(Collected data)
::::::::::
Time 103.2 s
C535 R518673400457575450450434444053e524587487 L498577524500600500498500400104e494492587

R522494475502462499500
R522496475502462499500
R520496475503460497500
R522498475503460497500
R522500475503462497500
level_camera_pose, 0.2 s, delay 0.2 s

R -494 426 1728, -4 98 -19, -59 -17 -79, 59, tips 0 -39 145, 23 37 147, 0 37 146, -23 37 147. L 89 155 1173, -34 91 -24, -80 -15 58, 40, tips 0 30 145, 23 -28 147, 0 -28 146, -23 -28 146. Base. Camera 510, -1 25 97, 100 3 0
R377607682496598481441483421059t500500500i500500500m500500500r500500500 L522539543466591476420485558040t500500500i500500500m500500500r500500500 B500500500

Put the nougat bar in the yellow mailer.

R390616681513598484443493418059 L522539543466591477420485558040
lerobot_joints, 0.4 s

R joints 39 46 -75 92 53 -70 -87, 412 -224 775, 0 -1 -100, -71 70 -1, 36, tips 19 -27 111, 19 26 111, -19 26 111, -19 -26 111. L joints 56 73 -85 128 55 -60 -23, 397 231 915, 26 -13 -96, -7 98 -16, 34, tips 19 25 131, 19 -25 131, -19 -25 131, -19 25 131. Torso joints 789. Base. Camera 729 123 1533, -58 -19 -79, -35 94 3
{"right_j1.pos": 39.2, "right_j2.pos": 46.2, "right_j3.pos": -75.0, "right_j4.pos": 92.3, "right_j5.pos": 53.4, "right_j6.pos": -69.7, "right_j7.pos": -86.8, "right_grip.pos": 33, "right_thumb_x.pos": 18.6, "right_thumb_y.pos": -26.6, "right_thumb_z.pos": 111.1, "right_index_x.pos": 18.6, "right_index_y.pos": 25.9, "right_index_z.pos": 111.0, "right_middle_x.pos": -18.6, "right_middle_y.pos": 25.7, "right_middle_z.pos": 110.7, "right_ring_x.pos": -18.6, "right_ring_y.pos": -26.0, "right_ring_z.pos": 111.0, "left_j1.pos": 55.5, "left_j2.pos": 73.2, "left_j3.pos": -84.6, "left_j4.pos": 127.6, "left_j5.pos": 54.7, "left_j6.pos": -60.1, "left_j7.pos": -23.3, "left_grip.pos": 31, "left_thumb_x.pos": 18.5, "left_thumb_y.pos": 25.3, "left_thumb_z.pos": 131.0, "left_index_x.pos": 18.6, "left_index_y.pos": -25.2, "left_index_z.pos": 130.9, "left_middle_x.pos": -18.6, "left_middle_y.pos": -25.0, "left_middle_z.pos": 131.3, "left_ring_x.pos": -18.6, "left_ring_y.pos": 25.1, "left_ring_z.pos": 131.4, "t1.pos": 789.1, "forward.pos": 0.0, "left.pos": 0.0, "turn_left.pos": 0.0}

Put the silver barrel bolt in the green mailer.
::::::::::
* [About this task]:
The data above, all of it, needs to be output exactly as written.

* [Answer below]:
Time 103.2 s
C535 R518673400457575450450434444053e524587487 L498577524500600500498500400104e494492587

R522494475502462499500
R522496475502462499500
R520496475503460497500
R522498475503460497500
R522500475503462497500
level_camera_pose, 0.2 s, delay 0.2 s

R -494 426 1728, -4 98 -19, -59 -17 -79, 59, tips 0 -39 145, 23 37 147, 0 37 146, -23 37 147. L 89 155 1173, -34 91 -24, -80 -15 58, 40, tips 0 30 145, 23 -28 147, 0 -28 146, -23 -28 146. Base. Camera 510, -1 25 97, 100 3 0
R377607682496598481441483421059t500500500i500500500m500500500r500500500 L522539543466591476420485558040t500500500i500500500m500500500r500500500 B500500500

Put the nougat bar in the yellow mailer.

R390616681513598484443493418059 L522539543466591477420485558040
lerobot_joints, 0.4 s

R joints 39 46 -75 92 53 -70 -87, 412 -224 775, 0 -1 -100, -71 70 -1, 36, tips 19 -27 111, 19 26 111, -19 26 111, -19 -26 111. L joints 56 73 -85 128 55 -60 -23, 397 231 915, 26 -13 -96, -7 98 -16, 34, tips 19 25 131, 19 -25 131, -19 -25 131, -19 25 131. Torso joints 789. Base. Camera 729 123 1533, -58 -19 -79, -35 94 3
{"right_j1.pos": 39.2, "right_j2.pos": 46.2, "right_j3.pos": -75.0, "right_j4.pos": 92.3, "right_j5.pos": 53.4, "right_j6.pos": -69.7, "right_j7.pos": -86.8, "right_grip.pos": 33, "right_thumb_x.pos": 18.6, "right_thumb_y.pos": -26.6, "right_thumb_z.pos": 111.1, "right_index_x.pos": 18.6, "right_index_y.pos": 25.9, "right_index_z.pos": 111.0, "right_middle_x.pos": -18.6, "right_middle_y.pos": 25.7, "right_middle_z.pos": 110.7, "right_ring_x.pos": -18.6, "right_ring_y.pos": -26.0, "right_ring_z.pos": 111.0, "left_j1.pos": 55.5, "left_j2.pos": 73.2, "left_j3.pos": -84.6, "left_j4.pos": 127.6, "left_j5.pos": 54.7, "left_j6.pos": -60.1, "left_j7.pos": -23.3, "left_grip.pos": 31, "left_thumb_x.pos": 18.5, "left_thumb_y.pos": 25.3, "left_thumb_z.pos": 131.0, "left_index_x.pos": 18.6, "left_index_y.pos": -25.2, "left_index_z.pos": 130.9, "left_middle_x.pos": -18.6, "left_middle_y.pos": -25.0, "left_middle_z.pos": 131.3, "left_ring_x.pos": -18.6, "left_ring_y.pos": 25.1, "left_ring_z.pos": 131.4, "t1.pos": 789.1, "forward.pos": 0.0, "left.pos": 0.0, "turn_left.pos": 0.0}

Put the silver barrel bolt in the green mailer.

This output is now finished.